As it happens, I had re-read Bram's Stoker's Dracula a fortnight ago, so it was fresh in my mind. While it's a little flabby in places, in the main Dracula is beautifully staged and elegantly written with some devastatingly good passages, and manages its horror through unease: being epistolatory, the novel unfolds through contemporaneous records of protagonists who didn't know what is going on: there is therefore a creeping, implied, dread. The horror, and submerged sexuality, is almost all implied, and mostly metaphorical. Scarcely a drop of blood is shed in Bram Stoker's novel.
Would that any of this were true of Dracula: The Undead. Fat chance. Lesbian sadomasochistic murder - I'm not kidding - commences on page 14, and after a hiatus of leaden plot exposition (and shameless revision) for the benefit of those who might have forgotten what happened in the original Dracula, this sequel settles into a lumpen, tepid bloodbath of gore, impalation, amputation, disembowelling, eye-put-outing, flesh-charring, and so on (quickly it becomes a blur) thereafter. I'm not being prudish or squeamish here - there are books which I've found so repellent I couldn't go on (Justine, for example), and this wasn't one of them - my objection is simply that this is poor literature: dull, monotonous, unimaginative, derivative and devoid of narrative interest or significant characterisation. It pales in comparison with the Gothic beauty and psychological horror of Stoker's original.

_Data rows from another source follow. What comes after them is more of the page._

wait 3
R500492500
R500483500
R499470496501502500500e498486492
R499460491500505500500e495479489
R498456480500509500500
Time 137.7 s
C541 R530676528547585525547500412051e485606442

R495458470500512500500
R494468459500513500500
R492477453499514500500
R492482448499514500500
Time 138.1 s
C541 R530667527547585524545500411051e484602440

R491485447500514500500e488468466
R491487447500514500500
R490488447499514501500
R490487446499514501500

While professing undying love and scholastic commitment, it is transparently clear that neither author has the remotest conception of what is so good about Bram Stoker's novel.

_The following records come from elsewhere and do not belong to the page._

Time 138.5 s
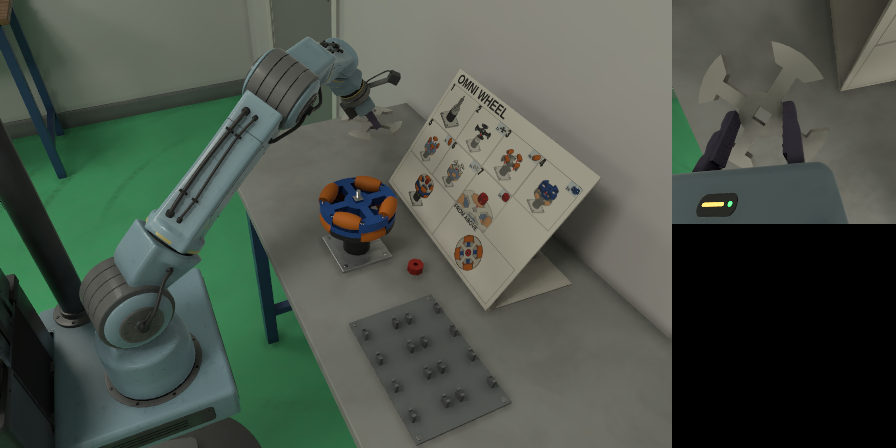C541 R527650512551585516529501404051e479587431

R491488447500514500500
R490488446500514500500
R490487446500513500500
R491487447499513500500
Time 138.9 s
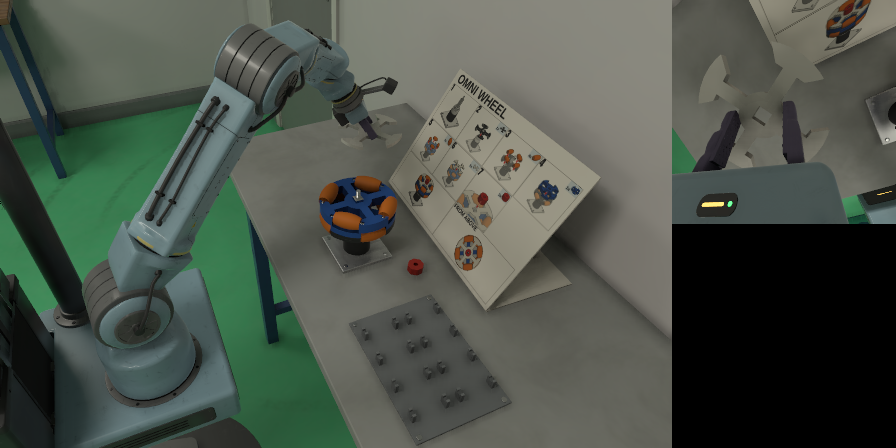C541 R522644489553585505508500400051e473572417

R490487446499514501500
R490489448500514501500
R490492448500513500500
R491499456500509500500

It's also clumsily written and miserably sub-edited. Arch-villain Countess Bathory appears to be able to move instantly between London and Paris (and between Highgate and Hampstead cemeteries, though I think that may just be poor sub-editing) and at one point is given a superhero-like power of flight, which she uses to instantly fly from Paris to London, whereupon she boards a horse-drawn carriage and heads, in a hurry, for Whitby in Yorkshire (being just as far from London (as the vampire flies) as Paris!) When she gets there the great vamp-on-vamp showdown (!) is conducted via - and how I wish I were making this up - a sword fight. Honestly. And best not talk about the "Darth Vader" moment. Yes, you read that right.
I could go on. You sense the authors very definitely had a screenplay in mind, with plenty of CGI, wire work and Underworld-style visuals - a big budget follow up to Dr. Chopper, perhaps. Heaven help us if that's the case - though you have to wonder whether it's not publisher's hype - or wishful thinking - to shift some copies of this horrid book.
In the mean time, I leave the final word - out of context, I grant you - to the authors themselves:
"If there were to be any truth to Stoker's novel it would have to be where no sunlight could ever reach".
You can stick this, in other words, where the sun don't shine.